Most people who are accustomed to living in countries which recognize basic human rights (which I would like to think is most people alive to day) would probably be appalled at the notion that a woman does not get to decide the circumstances under which she gives birth to her child. Yet this seemingly draconian position is one which in some countries was recently still maintained and is perhaps still maintained in some parts of the world where protection for basic human rights falls short. This article will discuss some of the more sensitive issues surrounding child birth, such as the right of women to give birth at home and the right to refuse medical treatment before, during and after child birth.
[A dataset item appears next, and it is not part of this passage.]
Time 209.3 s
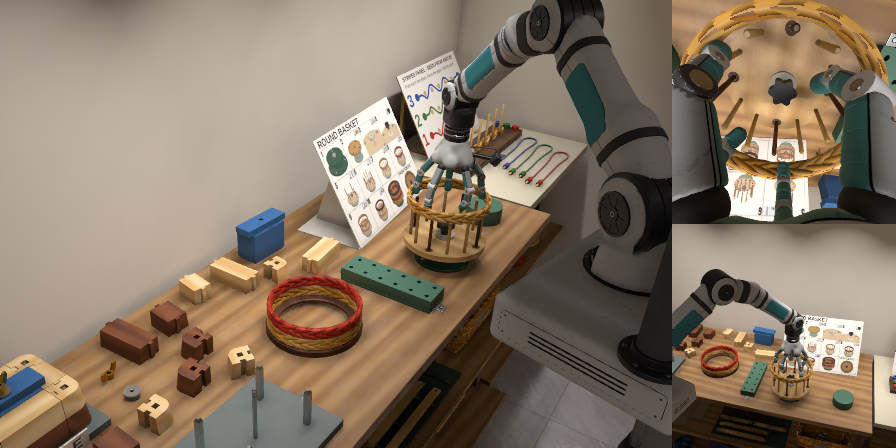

One recent case in point took place in Hungary, where until recently it was a criminal offence for a woman to give birth at home or anywhere else other than a hospital. Expectant mother Anna Ternovsky, wanting to give birth to her second child in the comfort of her own home, was faced with this obstacle of illegality. It was her intention to give birth with the assistance of her midwife, the amazing Agnes Gereb, who contrary to Hungarian law had seen and assisted mothers through somewhere in the region of a thousand home births. As was aptly noted in the documentary —- , in most places of the world this woman would be considered a saint for her actions. Yet in Hungary she was and continues to persecuted as an outlaw and a criminal, simply for guiding mothers through the intimate act of childbirth, an experience which is innately private and a choice which is demanding of legal protection. Found guilty of endangering life, Agnes was imprisoned for 2 years which she has served, however her licence to practice as a midwife is suspended for 10 more years.
Unwilling to accept the draconian Hungarian position on home child birth and wanting to secure the services of Agnes Gereb without fear of criminal prosecution, Anna Ternovsky engaged the services of human rights lawyers and ultimately they took their case all the way to the European Court of Human Rights. The essence of their argument was that persons have a fundamental right to privacy in their homes, which includes the right of a woman to determine the circumstances of giving birth. Another glaring human right which comes into play in this case is that of any human being to decide whether or not to accept or refuse medical treatment. Obviously, forcing a mother to give birth in a hospital imposes a positive obligation upon her to accept medical treatment and is therefore at odds with the aforementioned right. The court found itself in agreement with Ternovsky and ruled essentially that all mothers have a right to decide the conditions and circumstances (which includes location) under which they give birth.
It is hardly surprising that Ternovsky and Company won their battle in the European Court of Human Rights at the Hague. Indeed, it would be hard to imagine that any court which purported to protect human rights, would rule otherwise. The Ternovsky decision is certainly a victory for human rights, most notably those of expectant mothers in societies where such members of the population are marginalised and indeed considered to have a ‘medical illness’ (being pregnant) which requires professional medical attention. Yet while noting this positive aspect of the case it is at the same time difficult not to notice the glaring inadequacies of some parts of the world to protect basic human rights. For medically related human rights are those which strike at the core of one of the most basic and fundamental of human rights, which is that of bodily integrity and the concomitant right not to have one’s own body interfered with against their wishes. It is frightening indeed to know that even in the new millennium there are parts of the world that are at odds with these most basic of rights.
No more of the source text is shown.